Este apagão de 2023 não foge à regra. No início deste mês, em ação assinada pelo presidente Lula, a AGU (Advocacia-Geral da União) já havia acionado o STF (Supremo Tribunal Federal) para reverter os retrocessos da privatização da Eletrobras, realizada em 2022. Mesmo com 42,61% das ações ordinárias da companhia, a União tem somente 10% do poder de voto, numa evidente irregularidade.
Hoje, a Eletrobras é uma empresa de capital privado do tipo “corporation” – ou seja, sem acionista controlador. Como o setor de energia é estratégico, constituindo-se numa das bases da soberania nacional, não faz sentido algum renunciar a seu controle. Ainda mais quando se trata de uma empresa que responde por 23% do total da capacidade de geração do país, por meio de 35 usinas hidrelétricas, nove termoelétricas, 20 usinas eólicas e uma usina solar. Sua infraestrutura abrange nada menos que 74 mil quilômetros de linhas de transmissão.
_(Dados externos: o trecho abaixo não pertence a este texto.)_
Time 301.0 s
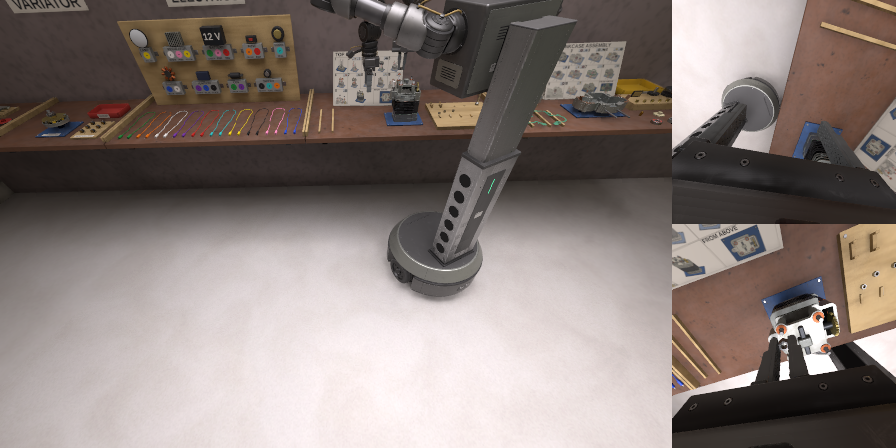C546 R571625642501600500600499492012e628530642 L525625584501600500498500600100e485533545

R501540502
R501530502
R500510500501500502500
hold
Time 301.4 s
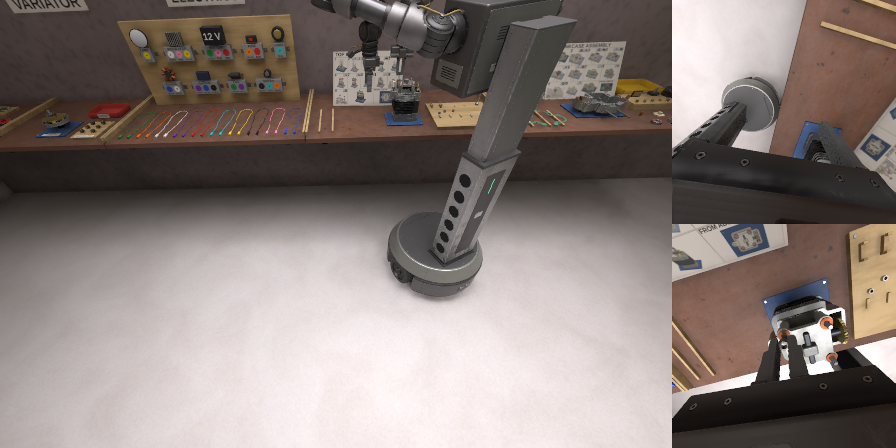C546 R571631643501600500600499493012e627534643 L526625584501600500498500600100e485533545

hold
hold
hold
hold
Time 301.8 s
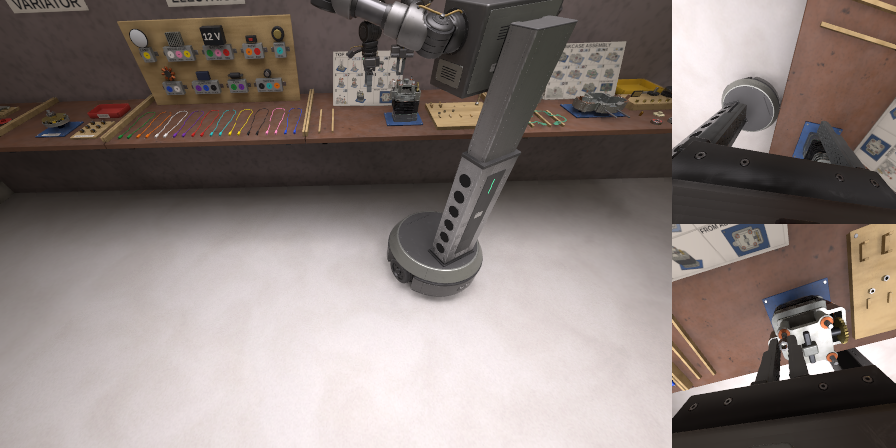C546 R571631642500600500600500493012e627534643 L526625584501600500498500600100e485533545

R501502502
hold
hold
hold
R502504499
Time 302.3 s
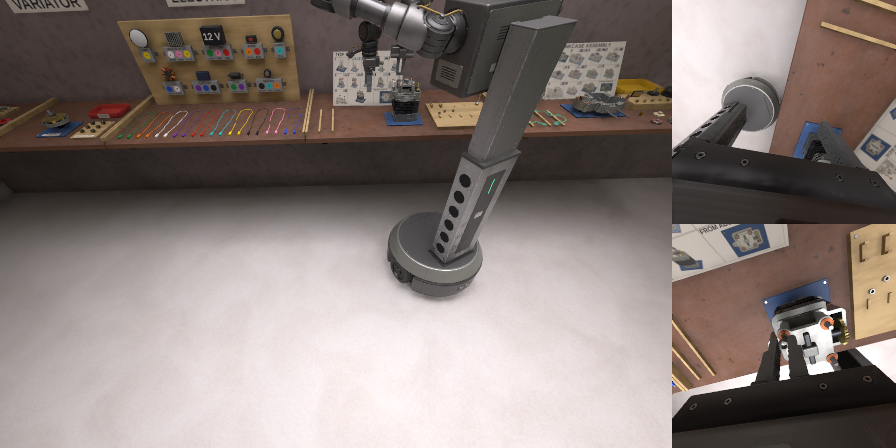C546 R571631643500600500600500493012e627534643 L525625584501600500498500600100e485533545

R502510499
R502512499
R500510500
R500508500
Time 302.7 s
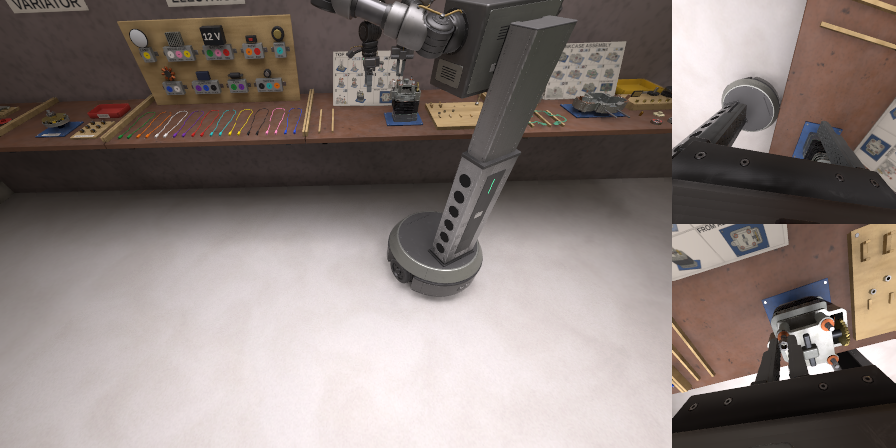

“Foi feito quase que uma bandidagem para que o governo não volte a adquirir maioria na Eletrobras”, já disse Lula, neste ano, ao anunciar que lutaria para rever “esse contrato leonino”. Na quarta-feira (16), um dia após o apagão, a PGR (Procuradoria-Geral da União) deu parecer favorável ao governo – o procurador-geral, Augusto Aras, mencionou o risco de “lesões imprevisíveis na administração da Eletrobras e, consequentemente, no sistema elétrico brasileiro”.
Afora a questão de soberania, Lula sabe que sua gestão não pode ficar refém de uma Eletrobras a serviço de interesses particulares, muito menos neste momento em que o Brasil está prestes a engatar o Novo PAC (Plano de Aceleração do Crescimento) e às voltas com um projeto de neoindustrialização. É urgente que se investiguem as causas do apagão de terça-feira e se prestem contas à sociedade brasileira. Mas urge igualmente devolver o setor de energia ao Poder Público, antes de novos colapsos.
Temos de buscar um amplo arco de forças da engenharia, dos poderes públicos, das entidades representativas, do movimento social, do sindicalismo e da academia para lutar pela volta do domínio público à coordenação do sistema elétrico do País. Essa missão é imperiosa e imprescindível para a segurança energética nacional e para a governabilidade do Brasil. É preciso reestatizar a Eletrobras já!